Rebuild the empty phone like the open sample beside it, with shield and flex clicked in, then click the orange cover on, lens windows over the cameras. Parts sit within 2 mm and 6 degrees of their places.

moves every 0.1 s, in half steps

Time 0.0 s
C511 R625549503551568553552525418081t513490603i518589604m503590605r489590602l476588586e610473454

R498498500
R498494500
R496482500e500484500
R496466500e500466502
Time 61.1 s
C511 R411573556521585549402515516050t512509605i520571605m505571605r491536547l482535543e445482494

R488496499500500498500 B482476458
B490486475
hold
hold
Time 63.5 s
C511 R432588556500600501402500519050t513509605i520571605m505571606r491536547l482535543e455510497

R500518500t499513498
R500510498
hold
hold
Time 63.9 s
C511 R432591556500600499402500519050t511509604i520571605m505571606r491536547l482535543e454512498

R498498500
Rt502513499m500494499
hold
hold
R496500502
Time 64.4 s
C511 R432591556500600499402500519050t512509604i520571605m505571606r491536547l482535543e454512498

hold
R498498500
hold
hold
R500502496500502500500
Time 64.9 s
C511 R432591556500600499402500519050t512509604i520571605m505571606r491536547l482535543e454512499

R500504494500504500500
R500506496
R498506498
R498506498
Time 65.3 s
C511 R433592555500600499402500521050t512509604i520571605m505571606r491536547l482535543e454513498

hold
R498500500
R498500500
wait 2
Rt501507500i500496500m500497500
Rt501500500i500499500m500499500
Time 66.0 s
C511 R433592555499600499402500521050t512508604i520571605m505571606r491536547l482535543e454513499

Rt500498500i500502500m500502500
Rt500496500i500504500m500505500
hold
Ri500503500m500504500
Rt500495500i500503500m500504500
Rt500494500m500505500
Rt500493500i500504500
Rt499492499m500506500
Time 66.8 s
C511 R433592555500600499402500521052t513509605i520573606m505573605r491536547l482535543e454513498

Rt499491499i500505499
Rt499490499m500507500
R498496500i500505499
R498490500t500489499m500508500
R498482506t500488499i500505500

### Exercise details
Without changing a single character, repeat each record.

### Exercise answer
Rebuild the empty phone like the open sample beside it, with shield and flex clicked in, then click the orange cover on, lens windows over the cameras. Parts sit within 2 mm and 6 degrees of their places.

moves every 0.1 s, in half steps

Time 0.0 s
C511 R625549503551568553552525418081t513490603i518589604m503590605r489590602l476588586e610473454

R498498500
R498494500
R496482500e500484500
R496466500e500466502
Time 61.1 s
C511 R411573556521585549402515516050t512509605i520571605m505571605r491536547l482535543e445482494

R488496499500500498500 B482476458
B490486475
hold
hold
Time 63.5 s
C511 R432588556500600501402500519050t513509605i520571605m505571606r491536547l482535543e455510497

R500518500t499513498
R500510498
hold
hold
Time 63.9 s
C511 R432591556500600499402500519050t511509604i520571605m505571606r491536547l482535543e454512498

R498498500
Rt502513499m500494499
hold
hold
R496500502
Time 64.4 s
C511 R432591556500600499402500519050t512509604i520571605m505571606r491536547l482535543e454512498

hold
R498498500
hold
hold
R500502496500502500500
Time 64.9 s
C511 R432591556500600499402500519050t512509604i520571605m505571606r491536547l482535543e454512499

R500504494500504500500
R500506496
R498506498
R498506498
Time 65.3 s
C511 R433592555500600499402500521050t512509604i520571605m505571606r491536547l482535543e454513498

hold
R498500500
R498500500
wait 2
Rt501507500i500496500m500497500
Rt501500500i500499500m500499500
Time 66.0 s
C511 R433592555499600499402500521050t512508604i520571605m505571606r491536547l482535543e454513499

Rt500498500i500502500m500502500
Rt500496500i500504500m500505500
hold
Ri500503500m500504500
Rt500495500i500503500m500504500
Rt500494500m500505500
Rt500493500i500504500
Rt499492499m500506500
Time 66.8 s
C511 R433592555500600499402500521052t513509605i520573606m505573605r491536547l482535543e454513498

Rt499491499i500505499
Rt499490499m500507500
R498496500i500505499
R498490500t500489499m500508500
R498482506t500488499i500505500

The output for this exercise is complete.